The expert engineering team at CMS has been developing and integrating vision systems for more than two decades and is able to leverage this extensive experience in each custom laser system.

In a previous post, we discussed the three roles of vision in laser processing: identification, guidance, and verification. In this post, we’ll discuss four key variables that must be considered when working with lasers and vision: cameras, lighting, optics, and software controls. Let’s take a look:

Cameras

One of the first considerations when integrating vision into a laser system is identifying the right camera for the application. CMS Laser’s engineers are experienced with a wide selection of cameras and to determine the best fit, we look at key factors, such as resolution, process speeds, available algorithms and more, depending on what’s required.

The types of camera can broadly be grouped into two categories: high resolution (greater than 1 megapixel) and low resolution (less than 1 megapixel).

High Resolution:

Required when the system needs to see very fine details while maintaining a relatively large field of view and/or when tolerances of measurements are extremely tight and higher accuracy is needed. High-resolution cameras are commonly used during pre-processing, as greater detail is needed to detect a specific feature. However, there is a trade-off: high res cameras perform slower and require more processing power simply because there is more information for the system to process.

Low Resolution:

This type of camera is often used when speed or lower cost is the priority and measuring location and accuracy isn’t quite as critical. Although low resolution doesn’t offer the same level of accuracy as high resolution, it is exponentially faster and requires less processing time and computing power.

Lighting

The lighting functions of vision systems are software controlled and can be programmed to have multiple configurations within the same system. Let’s take a look at some of the factors to take into account when designing a vision lighting setup:

Bright Field vs. Dark Field:

It’s essential for the vision system to be able to see the product and understand its nuances (texture, reflective quality, color, etc.). That’s where bright field and dark field come into play. Various factors of reflectivity, such as relative colors, textures, or angle of surface, are a few of the considerations.

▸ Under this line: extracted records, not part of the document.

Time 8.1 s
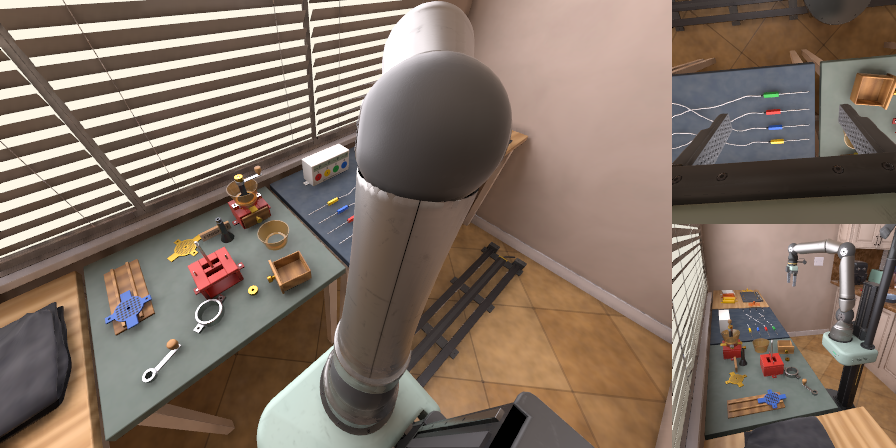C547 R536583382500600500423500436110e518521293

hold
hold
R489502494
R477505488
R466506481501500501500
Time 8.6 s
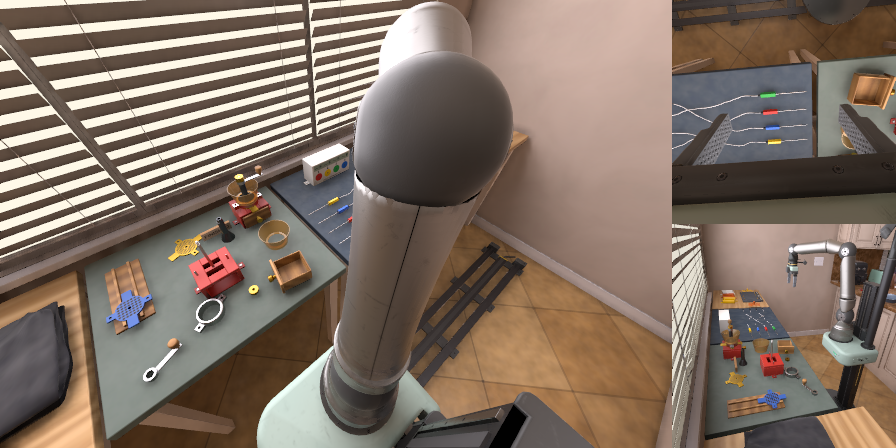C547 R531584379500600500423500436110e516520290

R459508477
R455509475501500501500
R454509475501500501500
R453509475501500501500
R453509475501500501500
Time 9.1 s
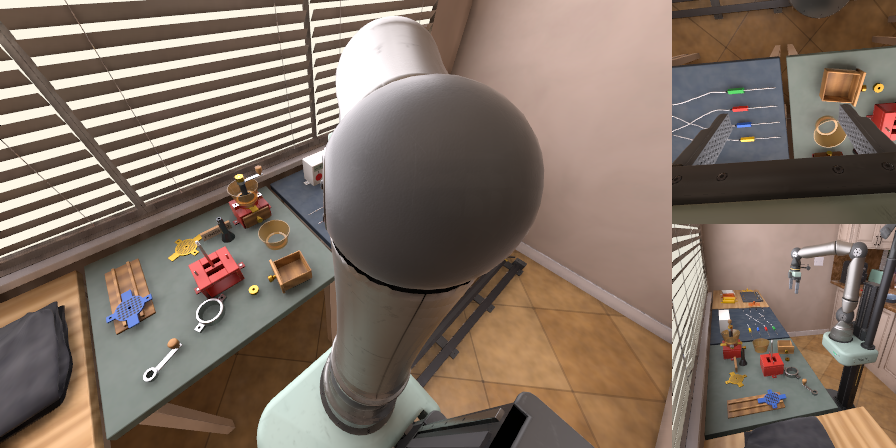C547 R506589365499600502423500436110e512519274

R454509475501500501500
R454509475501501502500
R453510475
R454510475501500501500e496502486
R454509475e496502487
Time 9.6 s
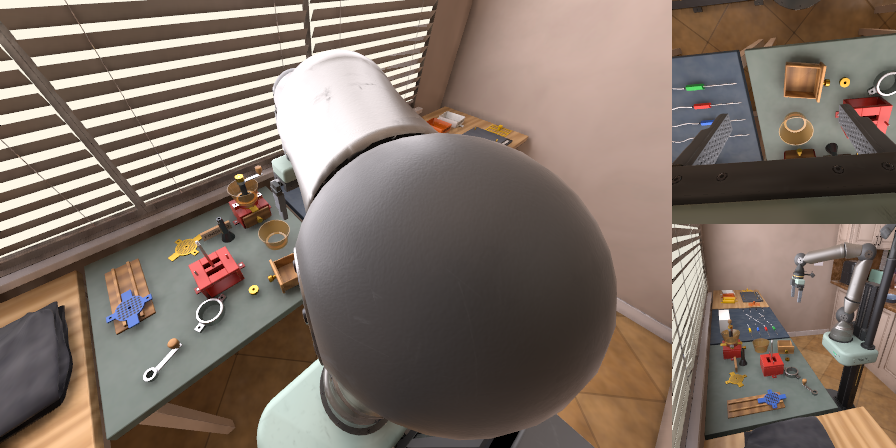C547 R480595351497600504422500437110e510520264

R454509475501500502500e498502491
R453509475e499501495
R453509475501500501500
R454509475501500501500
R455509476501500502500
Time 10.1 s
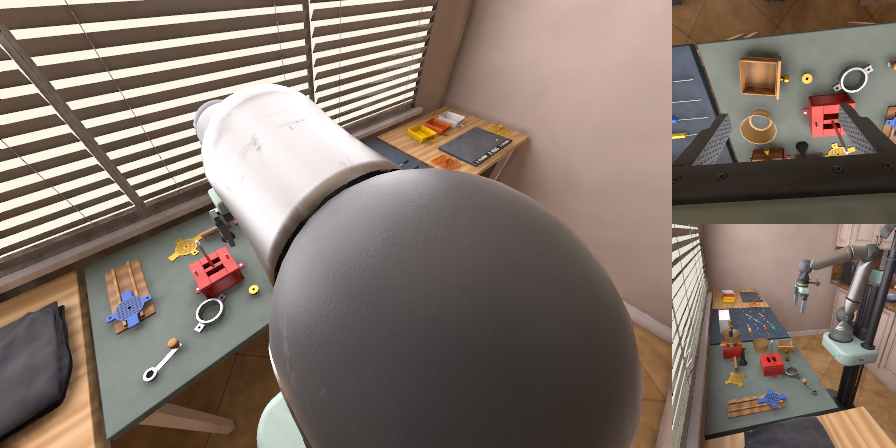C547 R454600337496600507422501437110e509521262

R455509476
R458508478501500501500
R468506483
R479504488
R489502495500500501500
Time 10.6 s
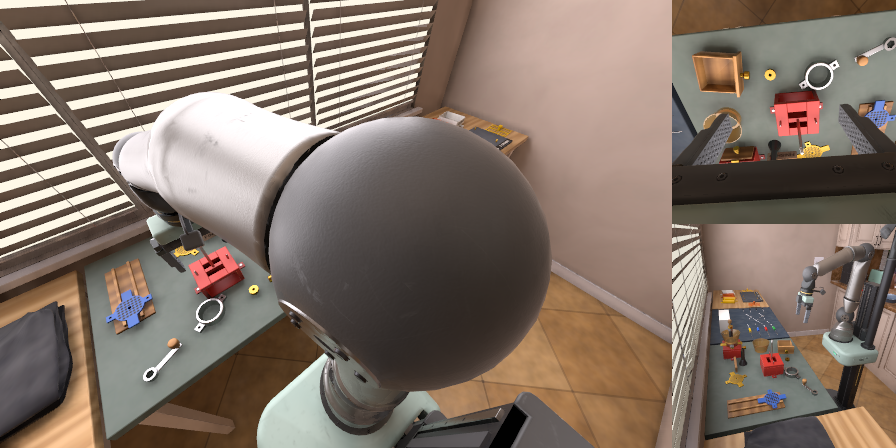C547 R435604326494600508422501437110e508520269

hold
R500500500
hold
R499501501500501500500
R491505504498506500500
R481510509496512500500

Bright field lighting is typically used in high contrast applications or when examining marks with contrasting reflective properties to the background. For example, a bright field is ideal when placing a dark-colored laser mark on a white PVC pipe. In simple terms, bright field is similar to using a flashlight to directly illuminate an area.

Dark field, or low angle lighting, is commonly used in applications where there is a need to repress reflections off the background and highlight textural details (such as laser etched marks). It provides an indirect light that helps the laser feature stand out.

Diffuse vs. Direct:

Diffuse lighting is used when a more uniform illumination is required. For example, when an uneven part surface (whether curved in one dimension or with other large variations) causes inconsistent illumination of the entire surface, diffuse lighting is used to project a consistent lighting across the entire surface.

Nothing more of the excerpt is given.